Pero la tristeza, porque es del mal que ya sucedió, son de opinión los estoicos que ningún mal puede traer al sabio y dicen que en lugar de ella no puede haber otra igual en su ánimo; así les parece que; fuera del sabio, no hay quien quiera, goce y se guarde, y que el necio no hace sino desear, alegrarse, temer y entristecerse; y que aquellas tres son constancias y estas cuatro perturbaciones, según Cicerón, y, según muchos, pasiones. En griego, aquellas tres, como insinué, se llaman eupathías, y estas cuatro, pathías.
Buscando yo con la mayor diligencia que pude si este lenguaje cuadraba con el de la Sagrada Escritura, hallé lo que dice el profeta: «No se gozan los impíos, dice el Señor», como que los impíos pueden más alegrarse que gozarse de los males, porque el gozo propiamente es de los buenos y piadosos. Asimismo en el Evangelio se lee: «Todo lo que queréis que os hagan los hombres, eso mismo haréis vosotros con ellos», y parece que lo dice porque ninguno puede querer algún objeto mal o torpemente, sino desearlo. Finalmente, algunos intérpretes por el estilo común de hablar añadieron todo lo bueno, y así interpretaron: «Todo el bien que queréis que os hagan a vosotros los hombres»; porque les pareció que era necesario excusar que ninguno quiera que los hombres le hagan acciones inhonestas e indebidas, y por callar las torpes, a lo menos los banquetes excesivos y superfluos, en los cuales, haciendo el hombre lo mismo, le parezca que cumplirá con este precepto. Pero en el Evangelio citado en idioma griego, de donde se tradujo al latino, no se lee lo bueno, sino: «Todo lo que queréis que hagan con vosotros los hombres, eso mismo haréis vosotros con ellos»; imagino que lo dice así, porque cuando dijo, queréis, ya quiso entender lo bueno, porque no dice cupitis, lo, que deseáis; sin embargo, no siempre debemos estrechar nuestro lenguaje con estas propiedades, aunque algunas veces debemos usar de ellas; y cuando las leemos en aquellos de cuya autoridad no es lícito desviarnos, entonces se deben entender. cuando el buen sentido no pueda hallar otro significado, cómo son las autoridades que hemos alegado, así de los profetas como, del Evangelio. Porque ¿quién ignora que los impíos se regocijan y alegran? Sin embargo, dice el Señor que no se gozan los impíos; ¿y por qué, sino porque cuando este verbo gaudere o gozarse se pone propiamente y en su peculiar sentido significa otra cosa?

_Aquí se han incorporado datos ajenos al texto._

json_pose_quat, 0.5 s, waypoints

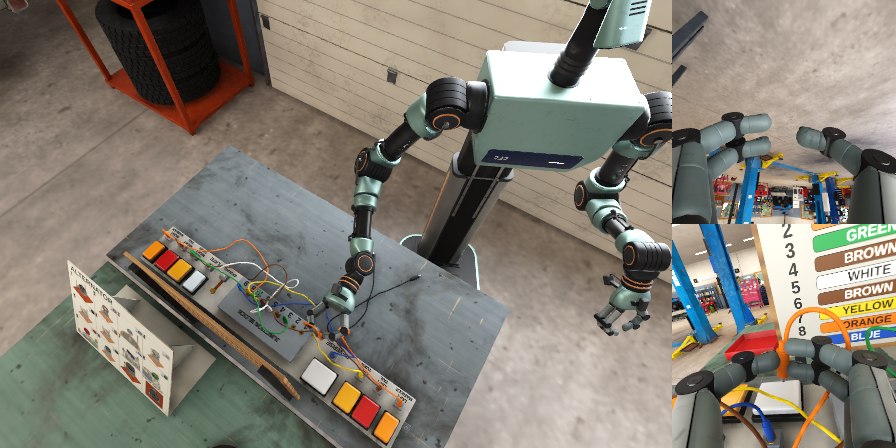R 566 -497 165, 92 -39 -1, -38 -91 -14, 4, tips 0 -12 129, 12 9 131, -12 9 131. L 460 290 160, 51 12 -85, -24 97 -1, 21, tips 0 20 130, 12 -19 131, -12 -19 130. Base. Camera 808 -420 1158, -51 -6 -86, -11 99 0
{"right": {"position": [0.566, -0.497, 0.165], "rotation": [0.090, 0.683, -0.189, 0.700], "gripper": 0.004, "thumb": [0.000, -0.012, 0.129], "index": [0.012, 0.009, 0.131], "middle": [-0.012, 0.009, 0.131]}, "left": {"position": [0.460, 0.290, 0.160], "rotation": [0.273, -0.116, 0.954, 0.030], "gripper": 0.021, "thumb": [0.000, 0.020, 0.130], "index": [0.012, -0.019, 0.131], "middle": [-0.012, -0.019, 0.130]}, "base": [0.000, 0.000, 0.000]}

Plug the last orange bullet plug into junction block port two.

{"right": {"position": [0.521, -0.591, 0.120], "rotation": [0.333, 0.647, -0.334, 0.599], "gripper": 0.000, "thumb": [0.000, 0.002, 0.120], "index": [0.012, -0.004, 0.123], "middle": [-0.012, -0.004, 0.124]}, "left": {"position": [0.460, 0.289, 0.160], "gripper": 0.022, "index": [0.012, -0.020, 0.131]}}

Asimismo, ¿quién puede negar que está bien mandado que lo que deseamos que otros hagan con nosotros, eso mismo hagamos nosotros con ellos, para que no nos demos unos a otros deleites y gustos torpes? Y, con todo, es precepto muy saludable y verdadero: «Todo lo que queréis que hagan los hombres, con vosotros, eso mismo haréis vosotros con ellos.» Y esto ¿por qué, sino porque en este lugar la voluntad se usa en sentido propio, sin que se pueda tomar en mala parte? Pero ¿no diríamos en el lenguaje más común que usamos: «No queráis mentir toda mentira>, si no hubiese también voluntad mala, de cuya malicia se diferencia aquella voluntad que nos anunciaron y predicaron los ángeles, diciendo: «Paz en la tierra a los hombres de buena voluntad», porque inútilmente se dice de buena, si no puede ser sino buena? ¿Y qué alabanza hubiera hecho el Apóstol de la caridad, al decir: «No se alegra del pecado» si no se alegra con él la malicia?

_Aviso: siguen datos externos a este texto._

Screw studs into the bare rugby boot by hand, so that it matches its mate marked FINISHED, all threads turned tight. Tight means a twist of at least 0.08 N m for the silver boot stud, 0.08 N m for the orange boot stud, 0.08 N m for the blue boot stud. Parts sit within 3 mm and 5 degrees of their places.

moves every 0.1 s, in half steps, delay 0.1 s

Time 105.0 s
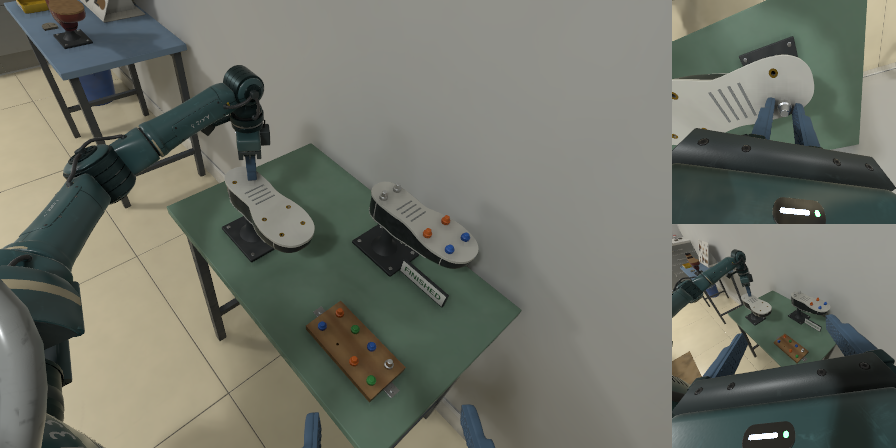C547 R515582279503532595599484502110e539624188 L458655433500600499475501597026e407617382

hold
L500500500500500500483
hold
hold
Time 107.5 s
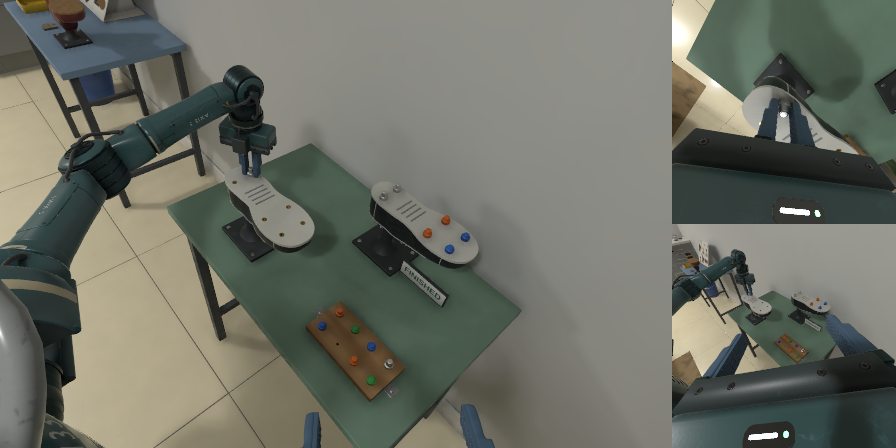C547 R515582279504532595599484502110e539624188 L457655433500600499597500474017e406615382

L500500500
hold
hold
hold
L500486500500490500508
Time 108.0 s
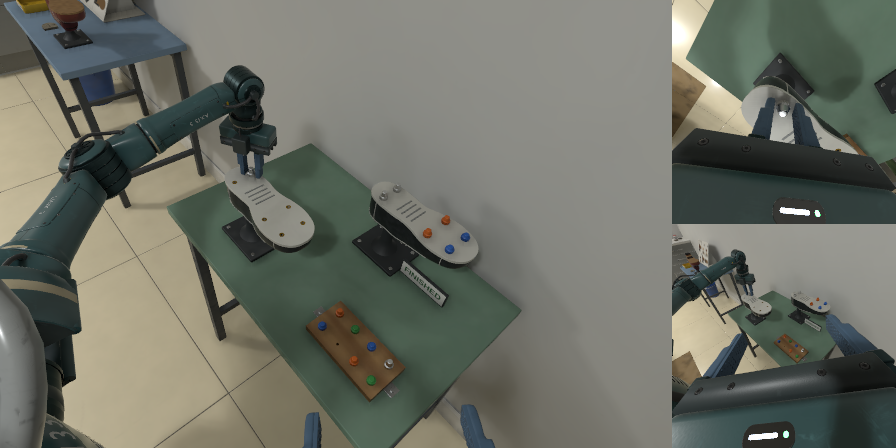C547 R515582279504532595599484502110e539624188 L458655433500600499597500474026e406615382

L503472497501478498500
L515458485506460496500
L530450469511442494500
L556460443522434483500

Pues hasta en los autores profanos se halla esta diferencia de palabras, porque Cicerón, famoso orador, dijo: «Deseo, padres conscritos, ser clemente»; habiendo puesto este, verbo cupío en bien, ¿quién hay tan poco erudito que no piensa que mejor debía decir volo que cupío? Y en Terencio, un joven libertino llevado de su deshonesto apetito, dice: «Nada quiero sino a Filomena»; y que esta voluntad era deshonesta, bastantemente lo manifiesta la respuesta que allí da un criado anciano, porque dice a su amo: «¿Cuánto mejor te fuera buscar un medio para desechar ese temor de tu corazón, que hablar expresiones con que en vano vayas encendiendo más y más el voraz fuego de tu apetito?» Y que lo que es gaudium o gozo lo hayan también descrito en mal sentido, lo manifiesta aquel verso de Virgilio, donde con suma brevedad compendió estas cuatro perturbaciones: «De este terreno peso les proviene dolerse, desear, temer, gozar.» Dijo también el mismo poeta: «Los malos gozos del alma», por los ilícitos placeres.
Por lo tanto, los buenos y los malos quieren, se guardan, temen y gozan; y, por decir lo mismo con otras palabras, los buenos y los malos desean, temen y se alegran; pero los unos bien y los otros mal, según que es buena o mala su voluntad. Y aun la tristeza, en cuyo lugar dicen los estoicos que no se puede hallar cosa alguna en el alma del sabio, se halla usada en buena parte, y principalmente entre los nuestros; porque el Apóstol elogia a los corintios de que se hubiesen entristecido según Dios.
Pero dirá alguno acaso que el Apóstol les dio el parabién de que se hubiesen acongojado haciendo penitencia, y semejante tristeza no la puede haber sino en los que pecaron; porque dice así: «Veo que aquella carta, aunque sólo por algún tiempo, os entristeció; pero ahora me lisonjeo y lleno de placer, no porque os habéis acongojado, sino porque os habéis entristecido para hacer penitencia; pues os habéis contristado según Dios, de manera que por mi no os ha venido ningún daño o detrimento, porque la tristeza que es según Dios, causa en el hombre para su salud espiritual una penitencia y arrepentimiento inarrepentible; pero la tristeza del mundo motiva la muerte, porque ya veis, como esto mismo que es entristecerse según Dios, cuánta solicitud y cuidado pone en nosotros.»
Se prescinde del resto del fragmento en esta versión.